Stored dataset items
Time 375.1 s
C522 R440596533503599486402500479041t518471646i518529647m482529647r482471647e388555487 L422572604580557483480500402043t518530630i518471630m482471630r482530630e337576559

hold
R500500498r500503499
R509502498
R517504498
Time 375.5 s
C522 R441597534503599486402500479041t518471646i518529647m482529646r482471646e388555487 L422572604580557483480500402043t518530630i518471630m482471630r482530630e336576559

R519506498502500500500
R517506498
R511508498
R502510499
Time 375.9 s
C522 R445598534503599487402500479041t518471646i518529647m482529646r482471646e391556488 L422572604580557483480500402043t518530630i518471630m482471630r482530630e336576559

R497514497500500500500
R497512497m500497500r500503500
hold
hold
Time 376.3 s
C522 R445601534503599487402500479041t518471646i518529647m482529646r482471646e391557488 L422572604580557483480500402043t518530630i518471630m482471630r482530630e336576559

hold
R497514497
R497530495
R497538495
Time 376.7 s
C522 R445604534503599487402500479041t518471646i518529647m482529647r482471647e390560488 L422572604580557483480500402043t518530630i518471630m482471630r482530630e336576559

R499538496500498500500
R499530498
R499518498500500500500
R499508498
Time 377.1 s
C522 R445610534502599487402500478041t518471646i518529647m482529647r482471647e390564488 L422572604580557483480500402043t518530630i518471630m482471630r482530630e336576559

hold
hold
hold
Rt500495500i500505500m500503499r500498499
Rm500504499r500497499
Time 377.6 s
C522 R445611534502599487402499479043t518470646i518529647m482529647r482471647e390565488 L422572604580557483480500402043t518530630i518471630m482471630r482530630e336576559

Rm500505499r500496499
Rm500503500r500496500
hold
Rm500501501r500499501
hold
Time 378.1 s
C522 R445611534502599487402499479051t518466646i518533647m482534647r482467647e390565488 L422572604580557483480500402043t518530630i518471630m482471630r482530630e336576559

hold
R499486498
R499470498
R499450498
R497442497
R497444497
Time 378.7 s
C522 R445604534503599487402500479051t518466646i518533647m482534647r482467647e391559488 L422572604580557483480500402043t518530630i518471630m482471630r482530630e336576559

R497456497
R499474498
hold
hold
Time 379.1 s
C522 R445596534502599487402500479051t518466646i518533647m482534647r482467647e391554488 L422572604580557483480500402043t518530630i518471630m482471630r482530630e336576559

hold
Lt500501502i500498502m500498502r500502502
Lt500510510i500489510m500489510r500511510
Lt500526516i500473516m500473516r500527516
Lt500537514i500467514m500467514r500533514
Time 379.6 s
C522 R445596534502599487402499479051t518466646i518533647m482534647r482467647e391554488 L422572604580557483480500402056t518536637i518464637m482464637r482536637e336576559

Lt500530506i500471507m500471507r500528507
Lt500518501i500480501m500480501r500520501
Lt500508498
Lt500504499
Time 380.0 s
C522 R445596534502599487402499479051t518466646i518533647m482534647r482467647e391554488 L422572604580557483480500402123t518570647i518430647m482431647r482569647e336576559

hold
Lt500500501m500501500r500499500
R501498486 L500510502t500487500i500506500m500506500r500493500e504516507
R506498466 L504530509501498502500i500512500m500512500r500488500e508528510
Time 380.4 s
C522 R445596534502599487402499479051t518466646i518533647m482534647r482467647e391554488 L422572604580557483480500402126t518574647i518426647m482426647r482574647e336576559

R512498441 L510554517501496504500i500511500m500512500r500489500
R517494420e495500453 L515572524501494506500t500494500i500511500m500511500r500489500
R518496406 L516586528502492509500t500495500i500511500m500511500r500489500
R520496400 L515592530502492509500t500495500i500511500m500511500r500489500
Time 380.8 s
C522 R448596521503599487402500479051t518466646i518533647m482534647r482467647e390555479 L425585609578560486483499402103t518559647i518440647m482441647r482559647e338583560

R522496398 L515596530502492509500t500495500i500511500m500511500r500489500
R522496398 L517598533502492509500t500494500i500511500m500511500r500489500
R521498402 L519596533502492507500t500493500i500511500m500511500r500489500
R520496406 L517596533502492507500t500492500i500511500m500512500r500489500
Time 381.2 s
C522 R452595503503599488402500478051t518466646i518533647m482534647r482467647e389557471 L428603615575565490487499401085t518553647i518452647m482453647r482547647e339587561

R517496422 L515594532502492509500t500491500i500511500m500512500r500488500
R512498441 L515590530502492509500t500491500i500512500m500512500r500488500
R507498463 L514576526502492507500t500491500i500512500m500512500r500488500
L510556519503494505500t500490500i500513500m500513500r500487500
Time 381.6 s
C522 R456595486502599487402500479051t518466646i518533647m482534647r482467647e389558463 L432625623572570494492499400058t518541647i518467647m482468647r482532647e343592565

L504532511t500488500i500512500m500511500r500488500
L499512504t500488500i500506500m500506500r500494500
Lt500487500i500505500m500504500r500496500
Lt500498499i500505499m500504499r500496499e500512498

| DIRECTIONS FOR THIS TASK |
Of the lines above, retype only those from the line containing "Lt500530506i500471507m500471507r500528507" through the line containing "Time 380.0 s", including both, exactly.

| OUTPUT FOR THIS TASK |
Lt500530506i500471507m500471507r500528507
Lt500518501i500480501m500480501r500520501
Lt500508498
Lt500504499
Time 380.0 s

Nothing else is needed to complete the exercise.